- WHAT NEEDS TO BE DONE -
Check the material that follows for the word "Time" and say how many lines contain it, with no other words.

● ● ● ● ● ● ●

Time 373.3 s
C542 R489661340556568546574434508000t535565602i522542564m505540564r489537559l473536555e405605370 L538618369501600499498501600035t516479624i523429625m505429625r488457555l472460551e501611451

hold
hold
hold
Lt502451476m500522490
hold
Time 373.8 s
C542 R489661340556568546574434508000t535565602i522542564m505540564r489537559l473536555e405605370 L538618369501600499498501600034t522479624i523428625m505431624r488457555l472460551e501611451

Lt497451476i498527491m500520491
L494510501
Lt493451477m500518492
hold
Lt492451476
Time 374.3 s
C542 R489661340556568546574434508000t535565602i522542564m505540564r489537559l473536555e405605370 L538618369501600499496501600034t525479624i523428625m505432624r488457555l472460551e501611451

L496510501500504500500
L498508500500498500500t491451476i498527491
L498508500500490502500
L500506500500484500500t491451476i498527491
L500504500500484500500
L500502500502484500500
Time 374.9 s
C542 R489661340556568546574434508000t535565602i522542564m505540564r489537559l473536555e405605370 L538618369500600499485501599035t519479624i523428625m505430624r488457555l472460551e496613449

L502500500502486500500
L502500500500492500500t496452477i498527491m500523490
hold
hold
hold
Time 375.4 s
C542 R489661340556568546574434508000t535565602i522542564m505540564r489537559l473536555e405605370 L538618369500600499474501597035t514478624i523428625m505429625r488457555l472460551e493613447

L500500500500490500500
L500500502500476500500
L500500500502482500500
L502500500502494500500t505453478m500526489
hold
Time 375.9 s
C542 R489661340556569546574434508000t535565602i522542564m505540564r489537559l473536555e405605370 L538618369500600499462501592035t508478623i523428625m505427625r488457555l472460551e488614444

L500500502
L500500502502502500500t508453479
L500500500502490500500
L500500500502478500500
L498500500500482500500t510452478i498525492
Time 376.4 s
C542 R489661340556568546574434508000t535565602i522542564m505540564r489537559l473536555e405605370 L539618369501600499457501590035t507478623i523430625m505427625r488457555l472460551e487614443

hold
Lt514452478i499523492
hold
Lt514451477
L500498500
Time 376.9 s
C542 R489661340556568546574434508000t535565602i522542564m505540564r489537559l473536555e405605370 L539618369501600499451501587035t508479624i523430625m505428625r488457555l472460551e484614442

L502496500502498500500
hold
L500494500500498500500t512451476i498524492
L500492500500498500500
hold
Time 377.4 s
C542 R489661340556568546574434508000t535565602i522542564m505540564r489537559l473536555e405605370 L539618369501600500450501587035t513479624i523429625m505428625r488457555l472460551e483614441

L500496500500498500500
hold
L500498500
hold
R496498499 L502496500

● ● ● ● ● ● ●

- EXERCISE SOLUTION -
9